I’d expect that exporting a PDF document from DT to the file system would be a simple copy operation. Apparently, this is not the case – the PDF gets modified on export. See the following output of
cksum (the first number being the checksum, the second the file size). The test doc was a PDF with text layer, I did nothing with it in DT itself (no tags, no metadata, just importing).
665077346 1967675 File.pdf
665077346 1967675 File-Drop.pdf
2752799228 2192371 File-Export-Files&Folders.pdf
3186470518 2192371 File-Export-Document.pdf
2159412001 2169950 File-Export-PDF.pdf
In order of appearance:
- Original file in the file system
- DT document dragged & dropped into the filesystem
- DT document exported with the “Files & Folder” entry in the Export sub-menu
- Same document exported with the “Document” entry in the Export sub-menu
- Same document exported with the “PDF document” entry in the Export sub-menu
- Not shown here, but the
cksum output of the document in DT’s folder structure is identical to the original one. Which proves that the changes happen on export, not on import.

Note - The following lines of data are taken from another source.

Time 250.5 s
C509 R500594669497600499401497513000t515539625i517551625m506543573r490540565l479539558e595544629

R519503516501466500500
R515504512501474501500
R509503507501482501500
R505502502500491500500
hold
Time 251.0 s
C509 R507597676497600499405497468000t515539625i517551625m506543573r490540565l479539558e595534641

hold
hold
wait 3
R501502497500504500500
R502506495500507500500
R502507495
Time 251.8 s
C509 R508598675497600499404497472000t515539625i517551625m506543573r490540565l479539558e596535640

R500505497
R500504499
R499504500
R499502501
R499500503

So, depending on the method to copy a DT document to the file system, we get THREE different sizes and FOUR different PDFs.
Question: Is this behavior intentional? If so, what is the rationale behind an export function that modifies the file it exports without being asked to do so? And what are the differences between these PDFs? Why are they getting bigger on export?

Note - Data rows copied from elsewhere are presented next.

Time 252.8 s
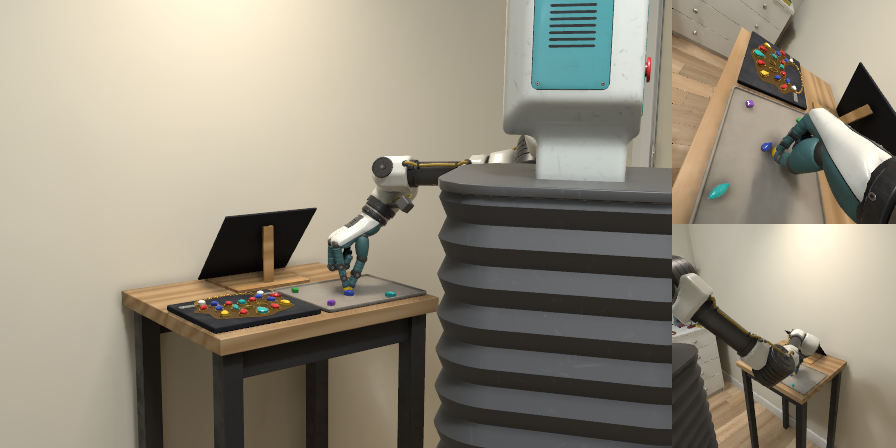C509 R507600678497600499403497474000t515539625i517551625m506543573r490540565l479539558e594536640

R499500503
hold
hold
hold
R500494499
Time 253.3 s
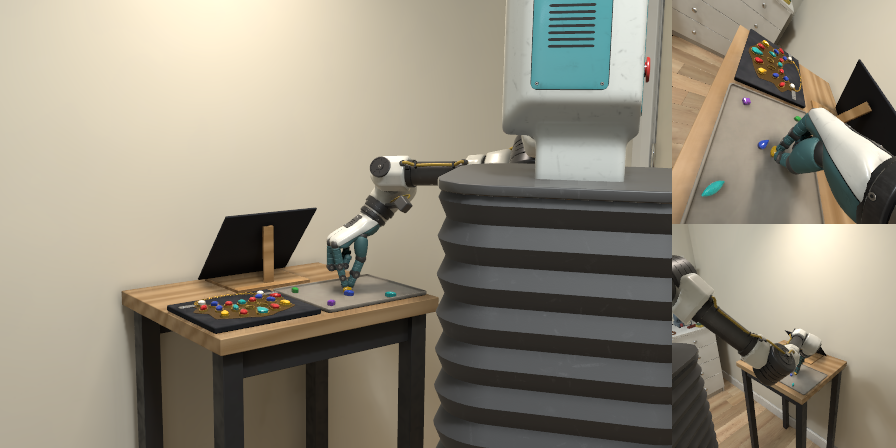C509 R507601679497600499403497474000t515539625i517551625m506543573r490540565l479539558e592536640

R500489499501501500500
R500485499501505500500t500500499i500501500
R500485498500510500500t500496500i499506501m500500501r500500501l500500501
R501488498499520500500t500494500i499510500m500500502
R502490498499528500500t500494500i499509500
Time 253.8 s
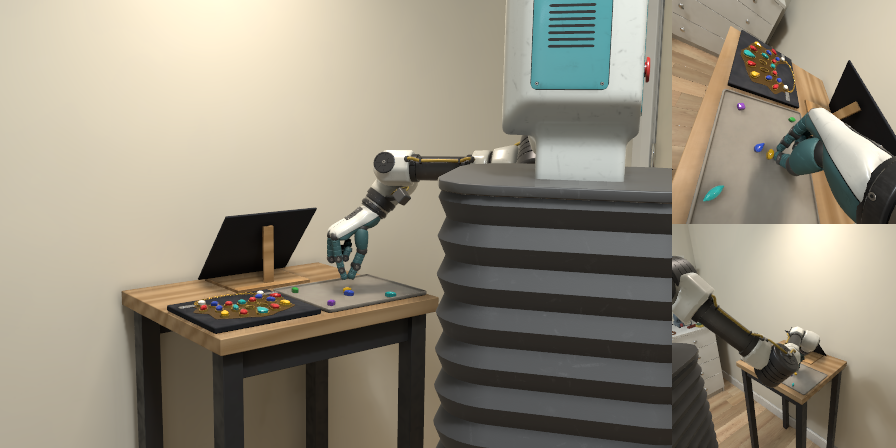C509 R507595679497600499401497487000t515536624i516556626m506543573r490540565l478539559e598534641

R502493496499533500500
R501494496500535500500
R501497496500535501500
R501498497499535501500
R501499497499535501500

In my mind, exporting should behave exactly as drag&drop if no document conversion occurs. I checked the documentation, but couldn’t find anything at all on the topic of “Export” (while importing is explained in depth).
The export adds e.g. extended file attributes (e.g. the tags) and/or Finder comments, not sure if
chksum uses this information.
Cf this thread:
There might be more going on than adding extended attributes on export: the file size increases by a lot. Also, I didn’t add any meta data in DT, only imported and exported the PDF into the inbox of a test database. So, there were no connects comments nor tags to be added.
Both the import/export (via File > Import/Export > Files & Folders…) and drag & drop definitely just copy/move files. Or did you use File > Export > As PDF-Document…?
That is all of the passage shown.